Input/output

It is not the intention to duplicate the work done in the OpenBabel project. Several file formats below are rather specific for molecular dynamics simulations and not all of them deal with representing molecular systems. The scope is more generic. The selection of supported formats is purely driven by the convenience of the MolMod developers.

molmod.io.atrj – ATRJ Files

class molmod.io.atrj.ATRJReader(f, sub=slice(None, None, None))

A Reader class for the ATRJ trajectory file format

Once initialized, this object behaves like an iterator that runs over the individual time frames.
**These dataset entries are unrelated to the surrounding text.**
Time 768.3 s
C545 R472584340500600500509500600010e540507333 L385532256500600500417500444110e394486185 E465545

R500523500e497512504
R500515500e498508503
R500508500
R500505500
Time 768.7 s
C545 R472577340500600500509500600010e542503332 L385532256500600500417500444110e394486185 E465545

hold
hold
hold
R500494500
Example usage:

>>> foo = ATRJReader("somefile.atrj")
>>> print foo.num_atoms
>>> for frame in foo:
...    print frame.time
Arguments:
f – a filename or a file-like object
sub – an optional slice object to select a subset of time frames

The number of atoms is read immediately and is available as self.num_atoms.
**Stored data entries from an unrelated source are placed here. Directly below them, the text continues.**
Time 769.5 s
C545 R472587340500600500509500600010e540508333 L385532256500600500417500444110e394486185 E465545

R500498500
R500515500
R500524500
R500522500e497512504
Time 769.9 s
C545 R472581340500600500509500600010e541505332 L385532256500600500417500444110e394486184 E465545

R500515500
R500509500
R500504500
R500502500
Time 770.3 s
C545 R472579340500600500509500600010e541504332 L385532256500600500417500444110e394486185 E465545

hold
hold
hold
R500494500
class molmod.io.atrj.ATRJFrame

A single time frame from an ATRJ file

molmod.io.cml – CML Files

Not all features of the CML standard are supported in this module, only the basic aspects that are relevant for computational chemistry. For more info on the CML format, visit: http://cml.sourceforge.net/

In this module, only atoms, their 3D coordinates, atom numbers, bonds and bond orders are supported.

molmod.io.cml.load_cml(cml_filename)

Load the molecules from a CML file

Argument:
cml_filename – The filename of a CML file.

Returns a list of molecule objects with optional molecular graph attribute and extra attributes.

molmod.io.cml.dump_cml(f, molecules)

Write a list of molecules to a CML file

Arguments:
f – a filename of a CML file or a file-like object
molecules – a list of molecule objects.

molmod.io.cp2k – CP2K Files

class molmod.io.cp2k.CP2KSection(name='', children=None, section_parameters='')

Data structure representing a section in a CP2K input file

Instances of this class are iterable and support full element access.

Optional arguments:
name – the name of the section
children – a list of CP2KSection and CP2KKeyword objects
section_parameters – the value assigned to the section
append(child)

Add a child section or keyword

dump(f, indent='')

Dump this section and its children to a file-like object

dump_children(f, indent='')

Dump the children of the current section to a file-like object

get_name()

Return the name of this section

insert(index, child)

Insert a child section or keyword

load(f, line=None)

Load this section from a file-like object

load_children(f)

Load the children of this section from a file-like object

name

Return the name of this section

readline(f)

A helper method that only reads uncommented lines

class molmod.io.cp2k.CP2KKeyword(name='', value='', unit=None)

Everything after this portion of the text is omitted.